By Luke Voogt
Ellie-May Jury’s family cried with joy at the news they could access a new life-changing treatment for her cystic fibrosis (CF).
The nine-year-old watched a live feed in her family’s car last Friday, as the Pharmaceutical Benefits Advisory Committee (PBAC) decided whether to list the drug.
“I was squeezing my sister’s hand asking, ‘Is it going to happen?’” she said.
The new drug, Orkambi, could add decades to the lives of 1300 Australians like Ellie-May by drastically reducing permanent lung damage, medication and hospital visits.
But at $300,000 a year in treatment costs, the drug was out of reach for most.
After years of haggling with the drug’s manufacturer, Vertex Pharmaceuticals, the committee approved the drug for the Pharmaceutical Benefits Scheme.

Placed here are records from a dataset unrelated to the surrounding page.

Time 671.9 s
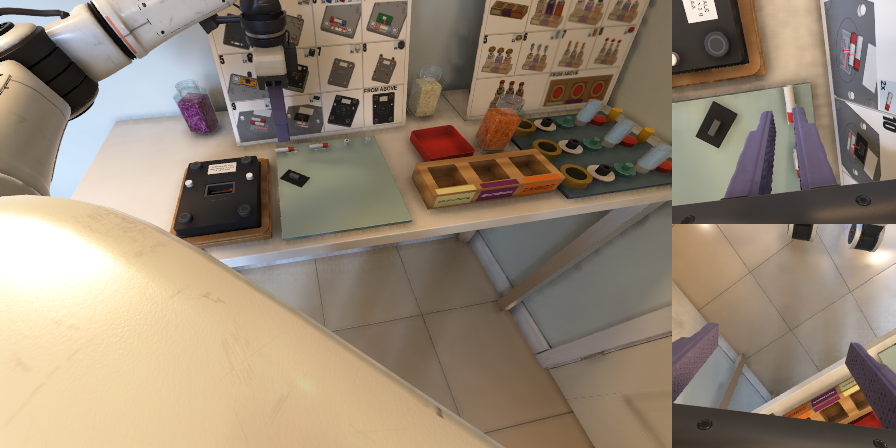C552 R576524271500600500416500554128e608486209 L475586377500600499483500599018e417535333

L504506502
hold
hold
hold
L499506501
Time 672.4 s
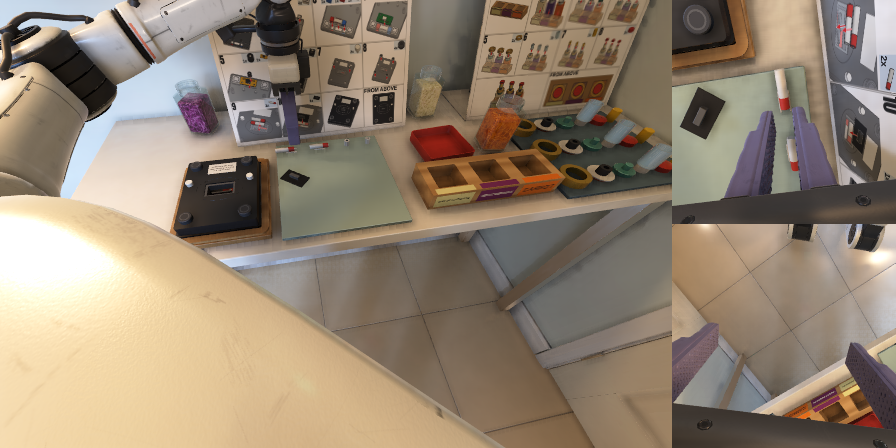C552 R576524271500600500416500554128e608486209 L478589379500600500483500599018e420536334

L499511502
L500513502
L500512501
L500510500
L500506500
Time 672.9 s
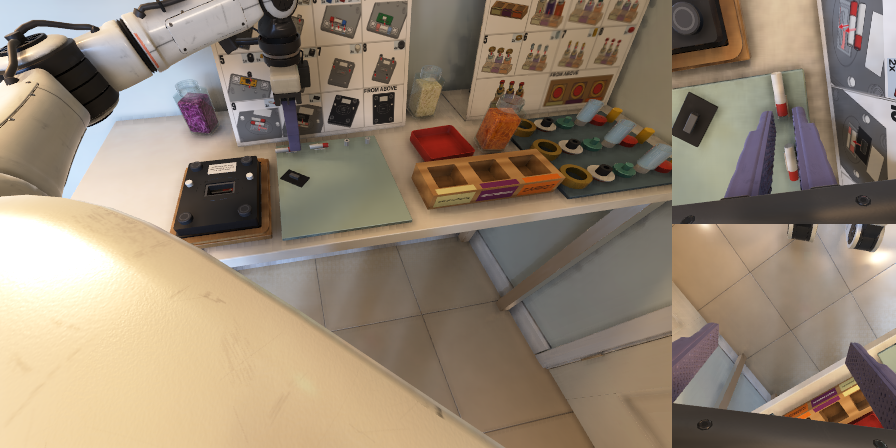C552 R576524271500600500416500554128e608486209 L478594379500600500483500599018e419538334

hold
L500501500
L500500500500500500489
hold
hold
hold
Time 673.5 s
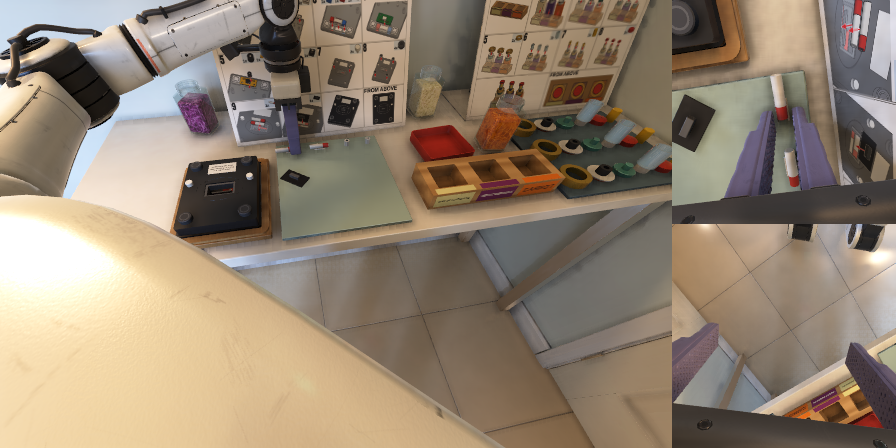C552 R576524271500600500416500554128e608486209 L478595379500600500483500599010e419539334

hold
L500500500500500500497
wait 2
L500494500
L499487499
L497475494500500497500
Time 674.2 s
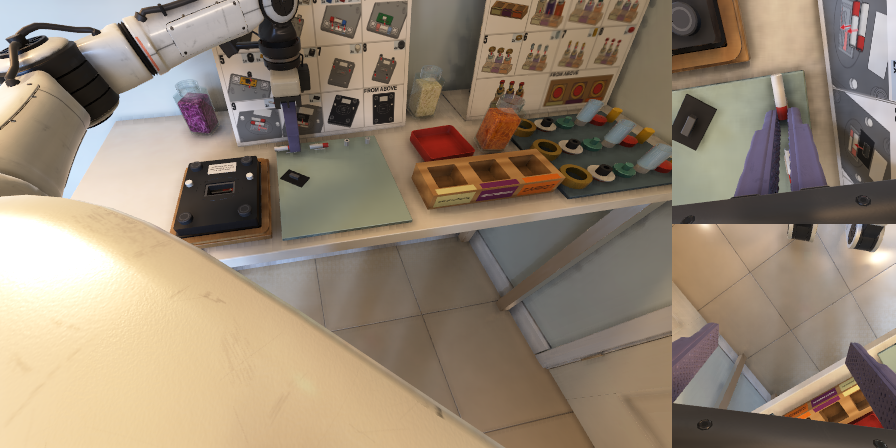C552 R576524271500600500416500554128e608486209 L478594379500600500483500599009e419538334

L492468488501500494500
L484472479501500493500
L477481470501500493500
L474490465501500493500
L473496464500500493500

“I think we all just wanted to get out of the car and dance and celebrate,” Ellie-May said.
The avid surfer, singer, netballer, runner and high jumper said the drug would probably change her life.
“It will make me less out of breath and help me go further and faster. I just want to get on it straight away and see what it does.”
CF is an incurable genetic condition with an average life expectancy of 37 years.
Ellie-May will again visit hospital soon due to a nasty cold, which can be life-threatening for a person with CF.
“It’s making me cough up some disgusting mucus and the doctors just think we should get rid of it before it does some serious lung damage,” she said.
Her mum Jenifer was “over the moon” with the PBAC decision.
“Ellie-May hasn’t tried it before so we’re just excited to get her on it and see what happens,” she said.
Orkambi can help about half of people with CF, who have the condition’s most common gene mutation.
This means the drug could help half of about 40 people in Geelong who have CF.